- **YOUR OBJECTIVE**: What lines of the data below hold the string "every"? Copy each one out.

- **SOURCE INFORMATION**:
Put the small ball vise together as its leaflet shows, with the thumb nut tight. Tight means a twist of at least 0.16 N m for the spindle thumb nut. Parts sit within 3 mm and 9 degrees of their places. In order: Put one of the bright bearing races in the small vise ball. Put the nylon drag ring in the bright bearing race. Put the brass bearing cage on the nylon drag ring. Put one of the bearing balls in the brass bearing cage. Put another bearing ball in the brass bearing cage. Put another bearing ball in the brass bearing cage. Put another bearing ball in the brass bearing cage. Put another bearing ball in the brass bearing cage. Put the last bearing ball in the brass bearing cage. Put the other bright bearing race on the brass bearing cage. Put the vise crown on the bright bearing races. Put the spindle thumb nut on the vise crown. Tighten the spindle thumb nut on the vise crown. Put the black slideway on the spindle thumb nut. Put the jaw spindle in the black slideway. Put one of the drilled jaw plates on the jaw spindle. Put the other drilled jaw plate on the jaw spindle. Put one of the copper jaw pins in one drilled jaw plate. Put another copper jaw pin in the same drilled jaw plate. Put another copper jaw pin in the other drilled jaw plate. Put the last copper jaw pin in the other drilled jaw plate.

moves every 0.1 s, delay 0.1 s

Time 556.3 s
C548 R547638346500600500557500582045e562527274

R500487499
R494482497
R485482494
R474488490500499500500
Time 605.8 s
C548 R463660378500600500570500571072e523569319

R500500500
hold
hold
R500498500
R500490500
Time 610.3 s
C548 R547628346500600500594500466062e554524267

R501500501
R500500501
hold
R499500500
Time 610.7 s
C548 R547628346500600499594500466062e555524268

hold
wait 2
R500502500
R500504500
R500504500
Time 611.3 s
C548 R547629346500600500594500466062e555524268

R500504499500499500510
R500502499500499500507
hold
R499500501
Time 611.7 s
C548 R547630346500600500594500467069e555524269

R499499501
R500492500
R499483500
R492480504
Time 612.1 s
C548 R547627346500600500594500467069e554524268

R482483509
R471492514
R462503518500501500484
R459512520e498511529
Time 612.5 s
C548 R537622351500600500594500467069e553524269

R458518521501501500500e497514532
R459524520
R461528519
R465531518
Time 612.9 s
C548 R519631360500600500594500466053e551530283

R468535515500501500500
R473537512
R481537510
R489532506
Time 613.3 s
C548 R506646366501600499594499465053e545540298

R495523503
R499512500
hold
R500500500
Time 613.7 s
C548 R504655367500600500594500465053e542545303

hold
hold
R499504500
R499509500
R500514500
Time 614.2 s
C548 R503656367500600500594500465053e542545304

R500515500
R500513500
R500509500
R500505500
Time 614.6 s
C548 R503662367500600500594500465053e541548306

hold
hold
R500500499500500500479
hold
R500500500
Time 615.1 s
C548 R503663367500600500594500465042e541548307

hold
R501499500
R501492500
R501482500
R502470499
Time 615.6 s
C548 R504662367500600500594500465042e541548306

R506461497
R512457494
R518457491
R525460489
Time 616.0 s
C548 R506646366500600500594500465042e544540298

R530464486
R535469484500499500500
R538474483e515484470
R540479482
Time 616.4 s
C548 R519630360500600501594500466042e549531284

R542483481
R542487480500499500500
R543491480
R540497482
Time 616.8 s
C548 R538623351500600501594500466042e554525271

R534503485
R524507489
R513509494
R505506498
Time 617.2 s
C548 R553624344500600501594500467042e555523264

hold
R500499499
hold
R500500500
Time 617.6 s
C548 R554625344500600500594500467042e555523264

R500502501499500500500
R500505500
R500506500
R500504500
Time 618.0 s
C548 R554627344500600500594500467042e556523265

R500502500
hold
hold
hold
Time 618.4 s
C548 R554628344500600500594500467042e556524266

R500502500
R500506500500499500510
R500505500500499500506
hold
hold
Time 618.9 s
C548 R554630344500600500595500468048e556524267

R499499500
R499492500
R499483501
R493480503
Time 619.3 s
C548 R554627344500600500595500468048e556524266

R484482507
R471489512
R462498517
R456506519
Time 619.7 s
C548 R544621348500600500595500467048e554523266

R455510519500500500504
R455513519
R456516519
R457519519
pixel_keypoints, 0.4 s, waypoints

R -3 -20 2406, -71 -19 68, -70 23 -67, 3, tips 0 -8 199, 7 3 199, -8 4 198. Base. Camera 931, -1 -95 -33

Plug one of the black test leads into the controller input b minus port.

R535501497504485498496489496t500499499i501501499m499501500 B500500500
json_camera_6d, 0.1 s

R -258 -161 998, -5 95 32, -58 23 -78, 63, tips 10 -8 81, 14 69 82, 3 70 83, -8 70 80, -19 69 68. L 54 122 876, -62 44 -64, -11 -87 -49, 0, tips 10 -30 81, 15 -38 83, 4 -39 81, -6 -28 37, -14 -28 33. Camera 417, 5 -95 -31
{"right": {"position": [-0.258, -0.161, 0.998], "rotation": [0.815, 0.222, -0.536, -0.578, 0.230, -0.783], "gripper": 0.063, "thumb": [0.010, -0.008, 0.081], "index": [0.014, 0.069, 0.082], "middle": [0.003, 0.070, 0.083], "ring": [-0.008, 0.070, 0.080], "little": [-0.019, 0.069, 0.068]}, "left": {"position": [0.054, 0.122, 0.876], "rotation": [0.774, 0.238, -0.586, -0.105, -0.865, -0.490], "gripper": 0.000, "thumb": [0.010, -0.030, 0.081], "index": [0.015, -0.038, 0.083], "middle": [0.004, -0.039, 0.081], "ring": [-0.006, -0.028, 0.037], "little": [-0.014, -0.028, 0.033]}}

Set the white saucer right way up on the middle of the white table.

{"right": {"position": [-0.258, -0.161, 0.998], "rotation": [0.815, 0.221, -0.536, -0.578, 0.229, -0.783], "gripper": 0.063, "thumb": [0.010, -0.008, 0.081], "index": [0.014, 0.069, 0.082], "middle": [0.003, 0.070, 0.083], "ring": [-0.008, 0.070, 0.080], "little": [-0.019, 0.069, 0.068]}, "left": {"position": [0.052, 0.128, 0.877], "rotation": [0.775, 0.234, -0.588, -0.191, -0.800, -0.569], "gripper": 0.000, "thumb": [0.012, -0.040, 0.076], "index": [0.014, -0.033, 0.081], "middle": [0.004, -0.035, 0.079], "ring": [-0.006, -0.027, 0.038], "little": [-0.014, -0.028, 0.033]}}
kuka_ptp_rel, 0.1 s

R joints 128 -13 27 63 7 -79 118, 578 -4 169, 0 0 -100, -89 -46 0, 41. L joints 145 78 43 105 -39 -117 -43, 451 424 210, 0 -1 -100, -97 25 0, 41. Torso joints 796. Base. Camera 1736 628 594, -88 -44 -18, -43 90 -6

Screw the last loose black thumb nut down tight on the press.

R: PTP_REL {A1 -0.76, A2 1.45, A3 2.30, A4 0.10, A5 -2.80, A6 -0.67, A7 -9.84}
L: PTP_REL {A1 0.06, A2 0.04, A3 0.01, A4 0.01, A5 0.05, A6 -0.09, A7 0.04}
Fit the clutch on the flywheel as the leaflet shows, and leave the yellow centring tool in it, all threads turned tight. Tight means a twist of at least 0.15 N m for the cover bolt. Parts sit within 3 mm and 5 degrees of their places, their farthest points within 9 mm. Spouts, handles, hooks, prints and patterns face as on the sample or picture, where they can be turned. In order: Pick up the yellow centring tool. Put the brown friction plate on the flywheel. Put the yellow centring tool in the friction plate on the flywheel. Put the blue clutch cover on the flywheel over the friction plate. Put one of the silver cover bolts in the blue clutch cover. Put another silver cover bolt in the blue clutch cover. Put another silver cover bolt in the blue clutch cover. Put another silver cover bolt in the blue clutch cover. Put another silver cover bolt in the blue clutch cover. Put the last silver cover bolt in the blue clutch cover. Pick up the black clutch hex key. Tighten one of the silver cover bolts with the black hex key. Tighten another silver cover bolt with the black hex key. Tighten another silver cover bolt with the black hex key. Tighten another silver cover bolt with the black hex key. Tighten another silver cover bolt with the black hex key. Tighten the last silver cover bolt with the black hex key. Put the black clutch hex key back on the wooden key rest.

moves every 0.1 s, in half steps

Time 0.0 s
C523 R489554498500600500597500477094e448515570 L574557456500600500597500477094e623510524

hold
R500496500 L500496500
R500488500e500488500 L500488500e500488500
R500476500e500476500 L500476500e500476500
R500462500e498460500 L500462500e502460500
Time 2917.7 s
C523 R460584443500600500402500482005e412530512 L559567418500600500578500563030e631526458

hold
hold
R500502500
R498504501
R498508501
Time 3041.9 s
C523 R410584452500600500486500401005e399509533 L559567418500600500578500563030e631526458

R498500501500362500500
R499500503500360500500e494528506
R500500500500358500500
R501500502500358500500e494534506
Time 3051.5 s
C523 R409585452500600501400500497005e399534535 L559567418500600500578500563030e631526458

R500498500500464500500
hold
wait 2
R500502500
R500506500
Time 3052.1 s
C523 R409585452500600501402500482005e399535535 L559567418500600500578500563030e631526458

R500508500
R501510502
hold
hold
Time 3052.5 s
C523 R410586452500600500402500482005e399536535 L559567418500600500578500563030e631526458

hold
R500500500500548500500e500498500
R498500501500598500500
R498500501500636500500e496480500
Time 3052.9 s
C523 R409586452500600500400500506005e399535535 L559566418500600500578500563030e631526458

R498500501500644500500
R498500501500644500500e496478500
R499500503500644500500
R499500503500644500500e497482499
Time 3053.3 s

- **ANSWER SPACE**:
moves every 0.1 s, delay 0.1 s
moves every 0.1 s, in half steps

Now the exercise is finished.